Laura Gómez. Fotografía: Hilda Pellerano

Unas semanas atrás tuve una sesión de terapia en la que lloraba desconsoladamente. En un abrir y cerrar de ojos el mes iba llegando a su fin, y con él, un año que ha sido tan interesante como desafiante. Al discernir al respecto y conversarlo, salí de mi sesión con ojos hinchados y el alma relajada. 

Hace exactamente un año que concebí la idea de escribir una columna muy personal que fuese una especie de diario existencial como parte de mi retorno a Quisqueya. Tras veinte años viviendo en Nueva York y estableciendo lo que sería mi carrera actoral y mi vida adulta hasta la fecha, regresar al puerto de origen presentaba todo un reto y un proceso de adaptación, tanto por tener un oficio inestable en otro año incierto, como por ser yo una caribeña rebelde que no encaja del todo en el molde. Este sería, pensé entonces, el enfoque. Por este medio podría expresarme abiertamente, sin filtros y sin tapujos, exponiendo lo que se me viniera a la mente. Mis confesiones traen consigo la particularidad de que parecen ser notas discordantes por estos lados, en una partitura en la que no suelen escucharse bemoles, aunque los haya, y muchos, pero por lo general no muy al unísono. Tal vez es por eso que he recibido mensajes de agradecimiento cuando en alguna ocasión he revelado que una vez estuve casada, y que aunque nos queríamos mucho, nos terminamos divorciando porque él quería hijos y yo no. O que me considero aliada fiel de la comunidad LGBTQ+, y que creo fervientemente en el derecho de las mujeres a decidir sobre su propio cuerpo. 

Esta vez, la cuestión va sobre reflexionar acerca de lo que ha sido el año que vamos dejando detrás. Es algo que suelo hacer en silencio. Meditar sobre cómo han ido marchando las cosas, y justo vengo pensando en la enorme gratitud que siento por el significativo cambio en mis hábitos nocturnos, dígase, llevo un buen tiempo durmiendo increíblemente bien. Qué básico debe ser para muchos lo que para mí es motivo de regocijo diario. Y es que hace apenas unos meses que llevaba la triste y desesperante etiqueta de insomne, después de años afectada por lo que eventualmente se convirtiera en un problema crónico. Es la razón por la que cada día, desde que finalizara una intensa terapia del sueño, amanezco en un estado de euforia total por el simple hecho de poder dormir de manera natural. Y aunque es cierto que aún me quedan ciertos temores de que las cosas pudieran volver atrás, de inmediato me percato de que ahora tengo conciencia de los factores causantes de mi antigua condición y herramientas para manejarlo. Lo cierto es que una vez implementados los cambios necesarios para enfrentar al miedo, el monstruo, cualquiera que sea, paulatinamente se comienza a disipar. 
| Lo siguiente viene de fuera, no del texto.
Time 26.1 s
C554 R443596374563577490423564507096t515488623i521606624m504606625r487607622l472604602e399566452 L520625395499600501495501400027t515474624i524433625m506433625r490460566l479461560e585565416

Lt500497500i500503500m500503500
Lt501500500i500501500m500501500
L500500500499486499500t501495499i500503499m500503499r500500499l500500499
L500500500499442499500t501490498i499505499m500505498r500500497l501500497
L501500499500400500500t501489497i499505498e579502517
Me queda la acertada observación de que los vaivenes emocionales son parte obligatoria del trayecto, pero también tienen principio y fin. Lo bueno no existe sin lo malo, o bien no lo podríamos interpretar como tal. Claro que no necesito enfermarme para apreciar estar sana, pero cómo se valora la salud después de que se está en cama. Tanto como valoro ahora el poder dormir. C’est la vie, y es por tanto mi propósito aceptar con paciencia los momentos inestables y disfrutar luego la calma. 

El 2021 se despide sin dejar pista alguna sobre cómo marcharán las cosas este año entrante, con covid y sus variantes, los políticos corruptos de siempre y el caos que es vivir en este mundo de locos, así que ni siquiera me pregunto qué pasará mañana, pero al menos hoy me siento optimista y muy enfocada en el ahora. Olvidaba mencionar que fue una de las conclusiones tras el llanto desesperado de aquella sesión de terapia, que también iba ligada a lo que continúa siendo una meta constante: Eso de no perder el placer de los procesos, sin añadirle expectativas.